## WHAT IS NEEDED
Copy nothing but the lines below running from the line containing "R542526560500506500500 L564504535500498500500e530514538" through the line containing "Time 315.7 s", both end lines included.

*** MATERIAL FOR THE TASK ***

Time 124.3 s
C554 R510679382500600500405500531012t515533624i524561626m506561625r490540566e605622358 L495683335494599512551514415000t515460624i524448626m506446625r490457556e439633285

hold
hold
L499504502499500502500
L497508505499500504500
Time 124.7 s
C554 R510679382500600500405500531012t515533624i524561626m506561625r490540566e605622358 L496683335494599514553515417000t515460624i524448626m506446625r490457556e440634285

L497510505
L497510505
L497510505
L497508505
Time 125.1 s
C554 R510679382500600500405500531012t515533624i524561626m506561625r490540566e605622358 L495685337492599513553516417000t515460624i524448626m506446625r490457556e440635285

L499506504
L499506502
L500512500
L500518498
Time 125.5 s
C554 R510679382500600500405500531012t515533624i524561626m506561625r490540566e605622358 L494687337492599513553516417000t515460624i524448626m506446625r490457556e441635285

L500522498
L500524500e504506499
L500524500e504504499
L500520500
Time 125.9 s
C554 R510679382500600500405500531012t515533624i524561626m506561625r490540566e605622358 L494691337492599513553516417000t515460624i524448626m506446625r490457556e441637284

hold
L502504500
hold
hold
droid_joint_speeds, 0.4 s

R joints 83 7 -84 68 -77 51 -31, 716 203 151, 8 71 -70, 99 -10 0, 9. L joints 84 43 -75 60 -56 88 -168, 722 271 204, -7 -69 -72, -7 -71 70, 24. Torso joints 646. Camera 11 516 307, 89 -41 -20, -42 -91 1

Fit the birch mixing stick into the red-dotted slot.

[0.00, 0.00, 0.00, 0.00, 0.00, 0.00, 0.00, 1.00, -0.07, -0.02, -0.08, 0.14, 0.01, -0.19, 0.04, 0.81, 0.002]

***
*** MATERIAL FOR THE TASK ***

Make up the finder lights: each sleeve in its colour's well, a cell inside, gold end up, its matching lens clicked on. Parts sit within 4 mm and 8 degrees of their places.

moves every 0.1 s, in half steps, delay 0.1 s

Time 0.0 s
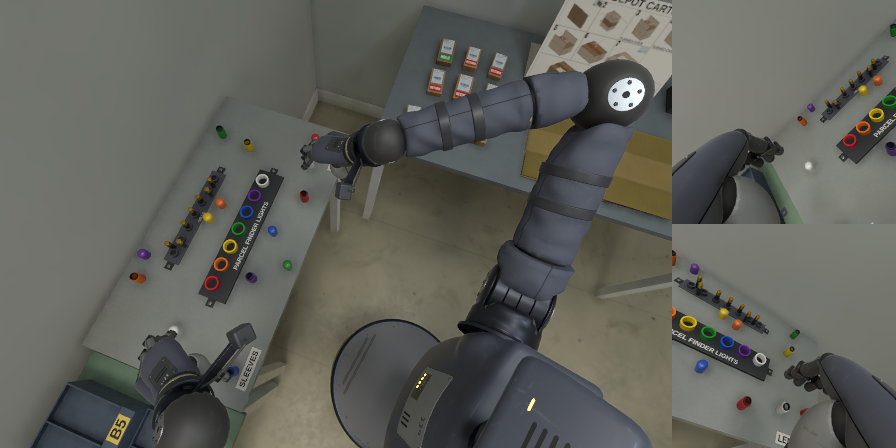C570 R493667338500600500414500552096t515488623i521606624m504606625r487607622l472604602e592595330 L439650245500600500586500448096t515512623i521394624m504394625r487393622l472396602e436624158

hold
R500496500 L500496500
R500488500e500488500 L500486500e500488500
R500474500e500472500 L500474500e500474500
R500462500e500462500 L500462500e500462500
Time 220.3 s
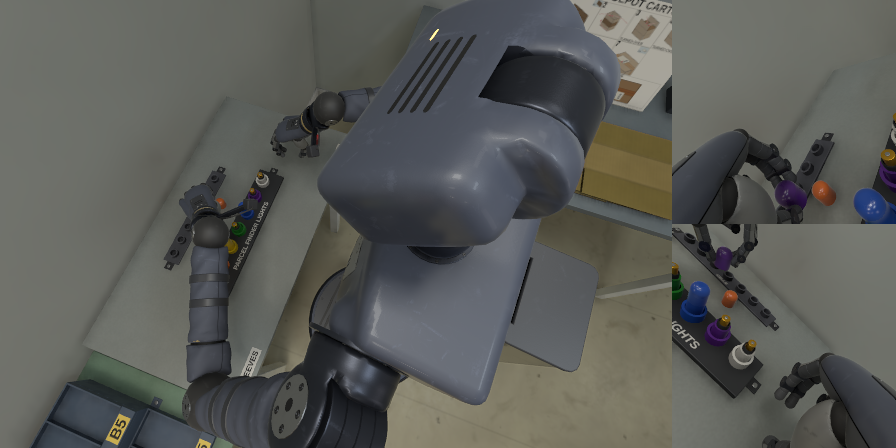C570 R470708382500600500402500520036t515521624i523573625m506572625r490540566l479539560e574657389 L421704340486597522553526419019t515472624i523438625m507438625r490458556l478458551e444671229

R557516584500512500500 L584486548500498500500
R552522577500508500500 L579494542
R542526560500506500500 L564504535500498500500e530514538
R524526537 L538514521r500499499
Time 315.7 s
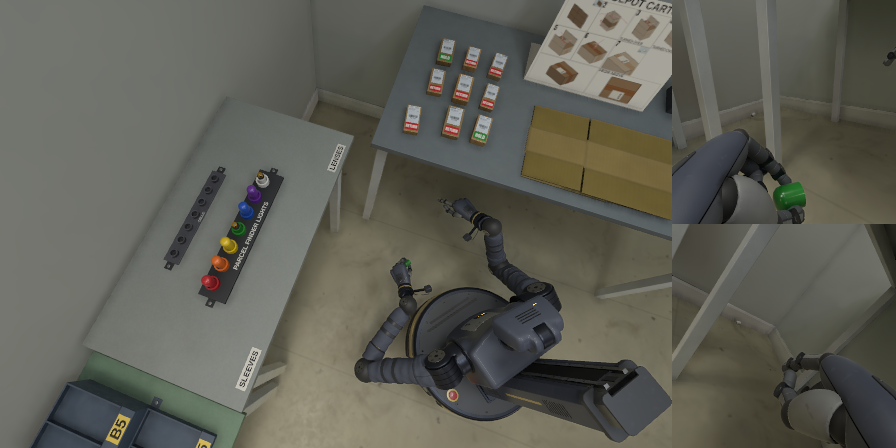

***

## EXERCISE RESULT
R542526560500506500500 L564504535500498500500e530514538
R524526537 L538514521r500499499
Time 315.7 s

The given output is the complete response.